4 INTERVENTIONS OF MERIT

  • Repeal the criminal offense of illegal immigrants. Why? We find the answer in the pages written by a magistrate, Paolo Borgna, who in addition to knowing is called, in the daily exercise of his duties, to deal with this problem: "the prison response to clandestinity, whether it is a carer or a drug dealer, is an illusion: an unrealizable promise. Experience teaches us that the criminal trial, to be effective, must be selective. It must aim at repressing particularly serious conduct for the community. It cannot be used as a tool to deal with mass behavior: its times, its costs, its rituals, increasingly burdensome, are incompatible with this purpose…[it is] a blunt tool. With the only result of arousing discontent and disillusionment among the citizens”.
  • Modify entry rules for work. In the first place because they are based on an illogical assumption: an employer who is in Italy must hire someone (a) who is in another country and whom he has never met with a nominative request. But above all because on the market it is businesses or families, not the public bureaucracy, that select and pay those they need.

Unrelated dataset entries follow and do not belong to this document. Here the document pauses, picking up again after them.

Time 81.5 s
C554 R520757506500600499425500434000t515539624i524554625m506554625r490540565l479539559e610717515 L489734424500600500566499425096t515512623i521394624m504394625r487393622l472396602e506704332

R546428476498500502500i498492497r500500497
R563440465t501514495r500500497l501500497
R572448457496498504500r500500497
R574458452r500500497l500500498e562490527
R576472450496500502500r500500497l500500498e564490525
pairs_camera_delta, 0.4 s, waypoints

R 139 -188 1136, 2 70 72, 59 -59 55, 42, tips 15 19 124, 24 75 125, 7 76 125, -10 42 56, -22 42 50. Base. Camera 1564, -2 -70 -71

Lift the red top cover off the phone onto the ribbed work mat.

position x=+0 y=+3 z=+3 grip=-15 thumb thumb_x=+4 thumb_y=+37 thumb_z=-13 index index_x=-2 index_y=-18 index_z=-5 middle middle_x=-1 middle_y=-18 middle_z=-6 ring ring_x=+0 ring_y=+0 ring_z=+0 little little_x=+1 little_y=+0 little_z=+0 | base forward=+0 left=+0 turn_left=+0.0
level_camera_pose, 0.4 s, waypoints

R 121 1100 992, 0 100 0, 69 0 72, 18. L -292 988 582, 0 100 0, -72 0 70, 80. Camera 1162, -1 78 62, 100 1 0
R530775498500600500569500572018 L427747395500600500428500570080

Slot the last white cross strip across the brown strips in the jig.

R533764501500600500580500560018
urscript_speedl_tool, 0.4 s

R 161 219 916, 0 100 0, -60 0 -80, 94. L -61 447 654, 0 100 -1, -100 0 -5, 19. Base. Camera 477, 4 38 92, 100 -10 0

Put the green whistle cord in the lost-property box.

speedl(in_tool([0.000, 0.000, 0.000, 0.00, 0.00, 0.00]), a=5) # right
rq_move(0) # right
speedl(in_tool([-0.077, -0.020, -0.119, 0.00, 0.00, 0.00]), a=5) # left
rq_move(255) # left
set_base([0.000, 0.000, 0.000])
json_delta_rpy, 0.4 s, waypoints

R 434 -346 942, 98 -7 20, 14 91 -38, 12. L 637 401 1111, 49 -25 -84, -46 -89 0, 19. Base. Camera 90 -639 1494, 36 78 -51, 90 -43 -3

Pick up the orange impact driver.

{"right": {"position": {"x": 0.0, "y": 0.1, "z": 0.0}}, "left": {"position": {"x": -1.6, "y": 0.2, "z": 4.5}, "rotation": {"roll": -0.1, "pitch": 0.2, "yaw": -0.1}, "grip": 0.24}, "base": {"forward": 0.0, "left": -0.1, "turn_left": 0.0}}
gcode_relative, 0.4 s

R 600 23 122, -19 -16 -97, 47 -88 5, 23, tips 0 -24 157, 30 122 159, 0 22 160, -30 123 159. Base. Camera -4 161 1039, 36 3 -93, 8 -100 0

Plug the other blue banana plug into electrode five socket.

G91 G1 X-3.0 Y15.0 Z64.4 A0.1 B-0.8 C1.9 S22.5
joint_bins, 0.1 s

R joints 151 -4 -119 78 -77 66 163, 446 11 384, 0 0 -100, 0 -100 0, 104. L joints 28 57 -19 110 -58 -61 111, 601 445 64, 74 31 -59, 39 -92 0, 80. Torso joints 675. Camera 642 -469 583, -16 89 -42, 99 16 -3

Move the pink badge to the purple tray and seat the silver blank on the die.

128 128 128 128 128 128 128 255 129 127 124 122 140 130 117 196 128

A cumbersome mechanism capable of producing a double, negative result: pretending to set quotas that the speed of the market makes systematically obsolete. And to alarm public opinion with the announcement of the arrival of new "contingents" whose usefulness and necessity it struggles to understand. With the further aggravating factor that while the institutions continue to churn out declarations against clandestine immigration, the growing demand for labor is largely satisfied only thanks to the highly efficient, ubiquitous clandestine market.
  • Reorganize the structures responsible for managing immigration. Not an easy thing given the traditional rigidity of our administrative structure and its historical aversion to any change in the balance of ministerial powers and competences. But not postponeable. Given that the migratory phenomenon, being a supply chain, to be governed would require a unity of command and not, as is the case today, administrations that often and willingly deal with it as if they were "separate at home".
  • Solve it quickly and well question of the citizenship of young immigrants. Putting an end to the heated but inconclusive discussion of the last few weeks on jus alone yes, jus alone no, and allowing Italian legislation to finally align with those in force in the main European nations. Firstly because it is absurd that a country capable of naturalizing more immigrants in 2015 (178 thousand) than the United Kingdom (118 thousand), Spain (114 thousand), France (113 thousand) and Germany (110 thousand) is unable to solve the problem with dignity status civitatis of the children of immigrants as others have done. But above all because it is now clear to everyone that the social and economic future of the immigration question depends, in large part, on the degree and quality of the integration of second generation immigrants.